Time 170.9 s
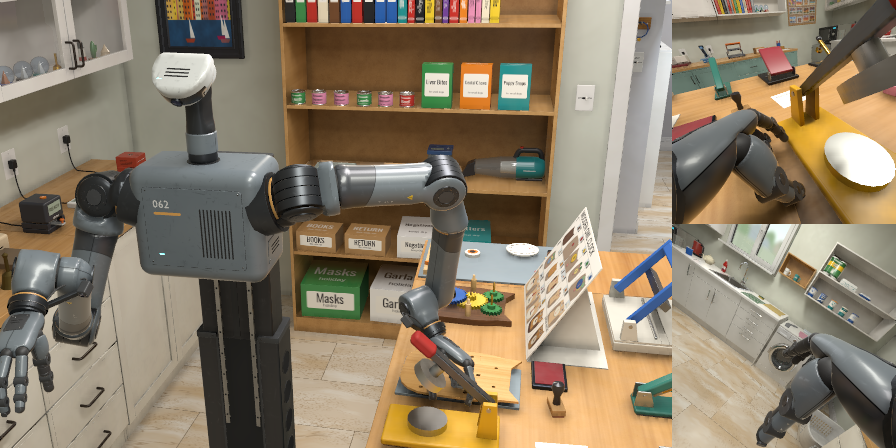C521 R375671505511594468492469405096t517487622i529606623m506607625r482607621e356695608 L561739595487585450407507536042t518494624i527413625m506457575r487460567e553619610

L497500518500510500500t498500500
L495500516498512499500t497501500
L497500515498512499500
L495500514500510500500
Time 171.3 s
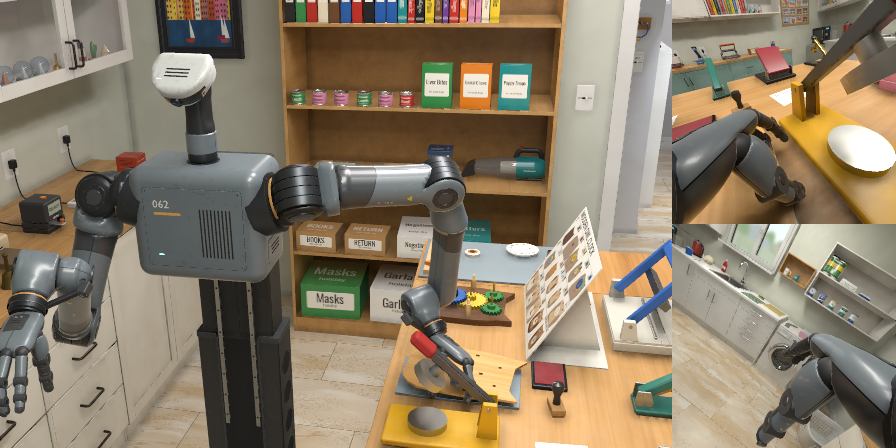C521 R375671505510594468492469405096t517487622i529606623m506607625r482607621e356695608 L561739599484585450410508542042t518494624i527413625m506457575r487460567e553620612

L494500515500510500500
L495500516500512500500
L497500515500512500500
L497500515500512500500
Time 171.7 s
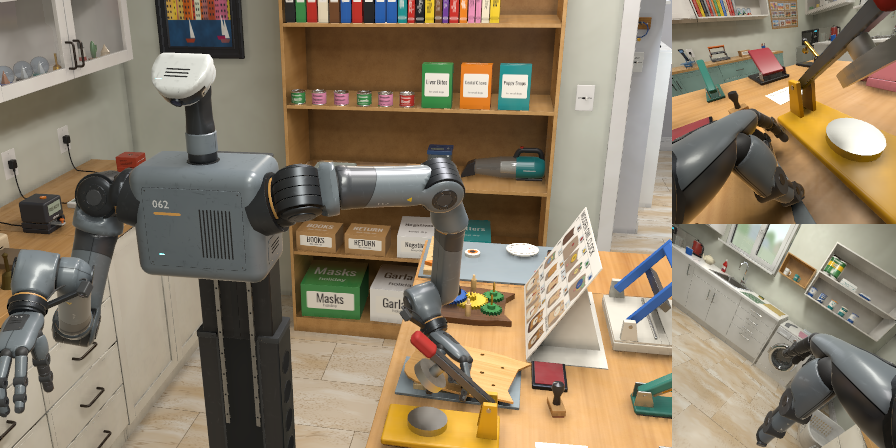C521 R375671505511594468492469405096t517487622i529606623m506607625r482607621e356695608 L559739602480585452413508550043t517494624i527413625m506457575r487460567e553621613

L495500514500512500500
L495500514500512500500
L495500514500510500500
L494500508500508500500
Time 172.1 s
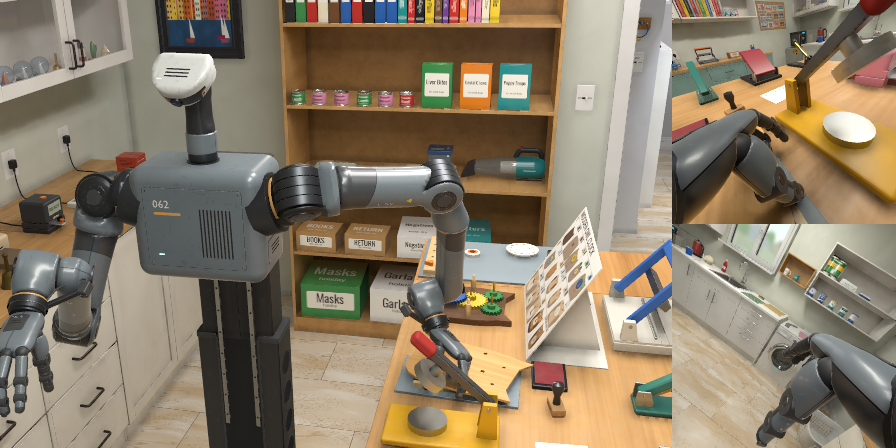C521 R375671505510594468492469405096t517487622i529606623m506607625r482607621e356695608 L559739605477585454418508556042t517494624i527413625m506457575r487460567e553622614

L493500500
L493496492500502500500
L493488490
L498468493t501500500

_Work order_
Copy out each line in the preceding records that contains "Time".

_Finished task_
Time 170.9 s
Time 171.3 s
Time 171.7 s
Time 172.1 s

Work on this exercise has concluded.